Samuel Di Carmine (born 29 September 1988) is an Italian professional footballer who plays as a striker for club Livorno.

==Career==
Di Carmine, a powerful striker, made his Serie A debut on 25 October 2006 away to Torino in a 1–0 win. He scored his first goal with the viola in a 2007–08 UEFA Cup match, the final goal in a clear 6–1 win to IF Elfsborg on 8 November 2007.

On 1 July 2008, Championship side Queens Park Rangers, owned by Italian Formula One mogul and businessman Flavio Briatore, signed Di Carmine on loan for the 2008–09 season.

On 28 October 2008, Di Carmine scored his first league goal for Queens Park Rangers, scoring in the 54th minute against Birmingham.

On 19 August 2009, he was loaned to Serie B club Gallipoli. Two days later, he played his first game for the club, substitute William Pianu in the second half. The match ended in a 1–1 draw with Ascoli.

Di Carmine was signed by Serie B club Frosinone in co-ownership deal for a peppercorn fee of €500.

On 7 July 2011, Di Carmine joined Cittadella. Cittadella bought 50% registration rights from relegated Frosinone. He was expected to replace Federico Piovaccari as team topscorer. Eventually Nunzio Di Roberto was the topscorer with 10 goals, and Di Carmine 1 goal short with 9 goals.

In the summer of 2013, he moved to S.S. Juve Stabia. Despite the club relegated from Serie B, he remained with the club.

Di Carmine was loaned out to Hellas Verona from Perugia for the 2018–19 season. He helped the team clinch promotion to Serie A with his 11 league goals and Verona signed him on a permanent contract ahead of the 2019–20 season.
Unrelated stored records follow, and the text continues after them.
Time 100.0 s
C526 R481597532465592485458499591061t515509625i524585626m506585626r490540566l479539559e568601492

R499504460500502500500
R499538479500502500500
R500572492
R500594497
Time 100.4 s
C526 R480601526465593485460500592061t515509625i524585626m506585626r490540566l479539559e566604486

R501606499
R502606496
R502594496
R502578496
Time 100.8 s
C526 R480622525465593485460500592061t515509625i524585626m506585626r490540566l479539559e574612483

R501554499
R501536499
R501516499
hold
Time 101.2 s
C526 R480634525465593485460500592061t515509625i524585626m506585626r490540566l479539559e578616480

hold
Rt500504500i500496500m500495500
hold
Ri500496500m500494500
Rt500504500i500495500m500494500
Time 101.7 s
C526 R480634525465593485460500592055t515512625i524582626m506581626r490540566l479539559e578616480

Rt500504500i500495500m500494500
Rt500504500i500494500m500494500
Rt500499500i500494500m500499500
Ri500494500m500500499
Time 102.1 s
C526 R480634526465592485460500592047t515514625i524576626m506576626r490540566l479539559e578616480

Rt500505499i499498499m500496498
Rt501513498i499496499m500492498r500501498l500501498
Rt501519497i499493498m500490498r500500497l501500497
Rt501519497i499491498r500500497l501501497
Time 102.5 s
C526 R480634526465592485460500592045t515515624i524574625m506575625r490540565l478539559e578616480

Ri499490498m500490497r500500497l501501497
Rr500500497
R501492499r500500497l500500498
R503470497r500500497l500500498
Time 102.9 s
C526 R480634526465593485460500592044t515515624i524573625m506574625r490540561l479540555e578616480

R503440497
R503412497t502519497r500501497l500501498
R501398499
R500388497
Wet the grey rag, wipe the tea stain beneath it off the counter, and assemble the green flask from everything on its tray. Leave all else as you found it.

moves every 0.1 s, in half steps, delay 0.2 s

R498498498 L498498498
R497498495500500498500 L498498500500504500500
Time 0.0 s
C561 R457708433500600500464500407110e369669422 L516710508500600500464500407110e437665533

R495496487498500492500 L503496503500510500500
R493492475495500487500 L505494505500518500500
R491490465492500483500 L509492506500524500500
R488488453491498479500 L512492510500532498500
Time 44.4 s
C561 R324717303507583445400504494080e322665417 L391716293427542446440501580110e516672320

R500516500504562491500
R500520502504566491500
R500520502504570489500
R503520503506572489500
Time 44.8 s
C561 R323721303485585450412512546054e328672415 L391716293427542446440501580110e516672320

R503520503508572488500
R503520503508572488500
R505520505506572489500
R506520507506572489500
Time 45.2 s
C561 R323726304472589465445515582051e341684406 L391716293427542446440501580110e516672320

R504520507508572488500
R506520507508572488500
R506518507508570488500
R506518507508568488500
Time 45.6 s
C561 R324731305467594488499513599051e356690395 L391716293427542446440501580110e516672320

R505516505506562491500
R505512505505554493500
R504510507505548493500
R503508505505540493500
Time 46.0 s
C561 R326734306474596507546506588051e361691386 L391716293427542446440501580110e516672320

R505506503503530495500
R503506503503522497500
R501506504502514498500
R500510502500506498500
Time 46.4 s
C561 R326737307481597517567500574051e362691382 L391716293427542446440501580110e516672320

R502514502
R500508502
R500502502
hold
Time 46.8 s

On 28 January 2021, Di Carmine joined Crotone on loan until the end of the 2020–21 season.

On 24 August 2021, he signed a two-year contract with Cremonese.

On 1 September 2022, Di Carmine returned to Perugia.

On 20 August 2023, Di Carmine moved to Catania.

On 30 August 2024, he signed with Trento.